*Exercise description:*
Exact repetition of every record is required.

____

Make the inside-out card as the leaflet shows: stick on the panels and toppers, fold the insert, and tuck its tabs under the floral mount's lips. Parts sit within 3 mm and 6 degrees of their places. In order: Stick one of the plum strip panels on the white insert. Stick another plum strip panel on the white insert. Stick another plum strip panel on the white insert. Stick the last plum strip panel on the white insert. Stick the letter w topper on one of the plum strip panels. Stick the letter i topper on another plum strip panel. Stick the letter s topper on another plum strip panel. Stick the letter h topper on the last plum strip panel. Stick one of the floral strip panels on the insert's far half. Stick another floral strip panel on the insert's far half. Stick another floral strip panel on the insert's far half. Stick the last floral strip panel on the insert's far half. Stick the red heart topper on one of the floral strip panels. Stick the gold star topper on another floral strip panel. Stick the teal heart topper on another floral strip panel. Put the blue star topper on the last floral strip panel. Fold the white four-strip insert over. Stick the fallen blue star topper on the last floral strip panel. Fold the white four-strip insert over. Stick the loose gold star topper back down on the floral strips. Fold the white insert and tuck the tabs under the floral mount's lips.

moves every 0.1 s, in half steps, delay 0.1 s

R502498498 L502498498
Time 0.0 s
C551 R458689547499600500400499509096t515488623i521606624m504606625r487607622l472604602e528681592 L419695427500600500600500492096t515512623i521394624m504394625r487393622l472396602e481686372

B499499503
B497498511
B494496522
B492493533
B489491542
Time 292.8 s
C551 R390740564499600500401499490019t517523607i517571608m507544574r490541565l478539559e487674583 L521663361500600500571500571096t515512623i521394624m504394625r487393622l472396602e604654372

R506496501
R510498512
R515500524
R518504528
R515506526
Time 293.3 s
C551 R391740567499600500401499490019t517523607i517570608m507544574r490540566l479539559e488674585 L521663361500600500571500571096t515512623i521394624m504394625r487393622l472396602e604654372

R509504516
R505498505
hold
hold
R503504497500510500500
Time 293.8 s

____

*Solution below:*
Make the inside-out card as the leaflet shows: stick on the panels and toppers, fold the insert, and tuck its tabs under the floral mount's lips. Parts sit within 3 mm and 6 degrees of their places. In order: Stick one of the plum strip panels on the white insert. Stick another plum strip panel on the white insert. Stick another plum strip panel on the white insert. Stick the last plum strip panel on the white insert. Stick the letter w topper on one of the plum strip panels. Stick the letter i topper on another plum strip panel. Stick the letter s topper on another plum strip panel. Stick the letter h topper on the last plum strip panel. Stick one of the floral strip panels on the insert's far half. Stick another floral strip panel on the insert's far half. Stick another floral strip panel on the insert's far half. Stick the last floral strip panel on the insert's far half. Stick the red heart topper on one of the floral strip panels. Stick the gold star topper on another floral strip panel. Stick the teal heart topper on another floral strip panel. Put the blue star topper on the last floral strip panel. Fold the white four-strip insert over. Stick the fallen blue star topper on the last floral strip panel. Fold the white four-strip insert over. Stick the loose gold star topper back down on the floral strips. Fold the white insert and tuck the tabs under the floral mount's lips.

moves every 0.1 s, in half steps, delay 0.1 s

R502498498 L502498498
Time 0.0 s
C551 R458689547499600500400499509096t515488623i521606624m504606625r487607622l472604602e528681592 L419695427500600500600500492096t515512623i521394624m504394625r487393622l472396602e481686372

B499499503
B497498511
B494496522
B492493533
B489491542
Time 292.8 s
C551 R390740564499600500401499490019t517523607i517571608m507544574r490541565l478539559e487674583 L521663361500600500571500571096t515512623i521394624m504394625r487393622l472396602e604654372

R506496501
R510498512
R515500524
R518504528
R515506526
Time 293.3 s
C551 R391740567499600500401499490019t517523607i517570608m507544574r490540566l479539559e488674585 L521663361500600500571500571096t515512623i521394624m504394625r487393622l472396602e604654372

R509504516
R505498505
hold
hold
R503504497500510500500
Time 293.8 s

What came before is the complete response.